Southeast Asian super-app Grab’s fintech performance stumbled in the fourth quarter.

Total payments volume (TPV), including payments from one Grab entity to another, in the fourth quarter rose 29 percent from the year-earlier period to $3.4 billion, a record, the company said Thursday in its earnings release.

But that didn't fully translate to the topline: On an IFRS basis, financial services revenue for the fourth quarter was negative $1 million, narrowing losses from negative $4 million in the year-earlier period, Grab said.

For 2021, adjusted net revenue for financial services, including payments from one Grab entity to another, was $400 million, but excluding intra-Grab payments, adjusted net revenue was $200 million, the company reported. Adjusted net revenue includes excess incentives, or when payments to drivers or merchants exceed Grab’s revenue from the drivers or merchants.

The performance is particularly stark when compared with rival super-app Sea, which reported this week that fourth quarter revenue for its digital financial services surged 711 percent from the year-ago period. To be sure, SeaMoney hasn’t been around quite as long as Grab’s financial services, and higher growth in the early stages would be expected.

Incentive Payments Rise

Shifara Samsudeen, an analyst at LightStream Research who publishes on Smartkarma, said the segment’s fourth quarter incentives to consumers grew to around $30.7 million, compared with $22.7 million in the year-ago quarter.

«We think Grab has been paying higher incentives to attract consumers for its payment services,» she said in a note Friday.
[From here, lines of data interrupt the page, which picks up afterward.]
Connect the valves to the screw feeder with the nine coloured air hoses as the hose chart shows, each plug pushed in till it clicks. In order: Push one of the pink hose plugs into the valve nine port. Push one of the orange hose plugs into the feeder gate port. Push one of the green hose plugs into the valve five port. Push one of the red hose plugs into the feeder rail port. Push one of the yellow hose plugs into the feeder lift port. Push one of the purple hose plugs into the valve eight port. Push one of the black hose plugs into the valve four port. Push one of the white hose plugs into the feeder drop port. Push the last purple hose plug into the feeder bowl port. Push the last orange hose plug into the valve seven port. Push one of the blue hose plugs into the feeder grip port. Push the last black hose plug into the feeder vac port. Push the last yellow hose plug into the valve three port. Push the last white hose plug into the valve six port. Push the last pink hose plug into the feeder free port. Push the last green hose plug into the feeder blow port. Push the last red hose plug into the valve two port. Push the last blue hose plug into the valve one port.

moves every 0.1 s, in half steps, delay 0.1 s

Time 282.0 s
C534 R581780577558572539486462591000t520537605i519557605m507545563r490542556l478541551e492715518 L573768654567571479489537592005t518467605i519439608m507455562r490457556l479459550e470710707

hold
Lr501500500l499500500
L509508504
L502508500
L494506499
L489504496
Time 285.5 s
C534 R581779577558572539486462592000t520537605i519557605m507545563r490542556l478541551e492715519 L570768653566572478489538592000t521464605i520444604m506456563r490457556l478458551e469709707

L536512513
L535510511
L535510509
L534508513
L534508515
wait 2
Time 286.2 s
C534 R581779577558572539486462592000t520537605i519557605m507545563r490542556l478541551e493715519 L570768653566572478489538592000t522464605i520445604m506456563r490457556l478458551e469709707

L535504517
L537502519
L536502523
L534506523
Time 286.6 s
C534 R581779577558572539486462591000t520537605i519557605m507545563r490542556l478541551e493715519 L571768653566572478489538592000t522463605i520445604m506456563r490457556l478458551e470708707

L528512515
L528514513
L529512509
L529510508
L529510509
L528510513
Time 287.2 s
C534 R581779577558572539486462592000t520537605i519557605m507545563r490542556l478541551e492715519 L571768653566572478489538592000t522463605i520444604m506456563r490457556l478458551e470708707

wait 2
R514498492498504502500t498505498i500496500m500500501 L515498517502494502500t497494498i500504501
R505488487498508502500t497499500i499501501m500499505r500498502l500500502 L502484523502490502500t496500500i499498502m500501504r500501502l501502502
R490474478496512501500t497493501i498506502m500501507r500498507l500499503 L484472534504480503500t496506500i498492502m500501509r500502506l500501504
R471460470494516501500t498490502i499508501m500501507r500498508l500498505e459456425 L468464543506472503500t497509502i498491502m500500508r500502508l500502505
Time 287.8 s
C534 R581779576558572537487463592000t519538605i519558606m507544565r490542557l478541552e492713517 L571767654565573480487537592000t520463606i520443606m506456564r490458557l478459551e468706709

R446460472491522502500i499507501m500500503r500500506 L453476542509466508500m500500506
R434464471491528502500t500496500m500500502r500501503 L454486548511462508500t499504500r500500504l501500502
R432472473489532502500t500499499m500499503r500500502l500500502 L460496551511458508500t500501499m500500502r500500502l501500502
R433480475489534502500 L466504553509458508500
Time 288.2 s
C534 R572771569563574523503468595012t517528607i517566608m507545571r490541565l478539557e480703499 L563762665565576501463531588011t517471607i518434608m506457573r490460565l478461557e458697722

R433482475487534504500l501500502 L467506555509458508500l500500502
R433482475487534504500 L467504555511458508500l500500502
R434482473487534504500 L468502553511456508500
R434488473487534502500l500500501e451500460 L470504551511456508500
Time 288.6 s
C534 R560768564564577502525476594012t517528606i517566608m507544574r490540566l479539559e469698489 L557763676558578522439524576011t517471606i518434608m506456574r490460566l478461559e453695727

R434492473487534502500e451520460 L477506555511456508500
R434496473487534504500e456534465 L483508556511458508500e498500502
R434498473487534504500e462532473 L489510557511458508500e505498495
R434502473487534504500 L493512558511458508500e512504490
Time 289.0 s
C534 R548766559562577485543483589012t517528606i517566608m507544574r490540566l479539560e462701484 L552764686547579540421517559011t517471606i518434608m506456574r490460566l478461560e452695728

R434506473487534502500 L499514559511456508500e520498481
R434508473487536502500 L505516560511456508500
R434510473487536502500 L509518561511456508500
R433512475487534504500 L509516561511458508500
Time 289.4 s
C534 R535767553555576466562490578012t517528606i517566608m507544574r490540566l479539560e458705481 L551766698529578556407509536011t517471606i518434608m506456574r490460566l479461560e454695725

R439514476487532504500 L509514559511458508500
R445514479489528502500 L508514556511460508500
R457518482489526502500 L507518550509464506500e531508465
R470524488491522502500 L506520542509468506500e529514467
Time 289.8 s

The segment’s results were also hurt by investments ahead of Grab’s planned launch of its digital bank in Singapore, expected this year, the company said.

Stock Plunges

Higher incentives proved to be a theme for Grab’s earnings as a whole – which disappointed the market so much the stock plunged nearly 41 percent in intraday trade in the U.S. Thursday, before closing off around 37 percent.

Grab said the higher incentives in the mobility segment were aimed at bringing in more drivers as demand began to bounce back as lockdowns ended.

The super-app said its loss for the fourth quarter was $1.1 billion, wider than the $635 million loss in the year-ago period.

«Massive Disappointment»

Samsudeen called the results «a massive disappointment.»

«We did not expect Grab to spend on such huge incentives (to drivers as well as consumers) which implies that the company is struggling to grow its businesses and profitability seems like a tall order for Grab,» Samsudeen said in the note.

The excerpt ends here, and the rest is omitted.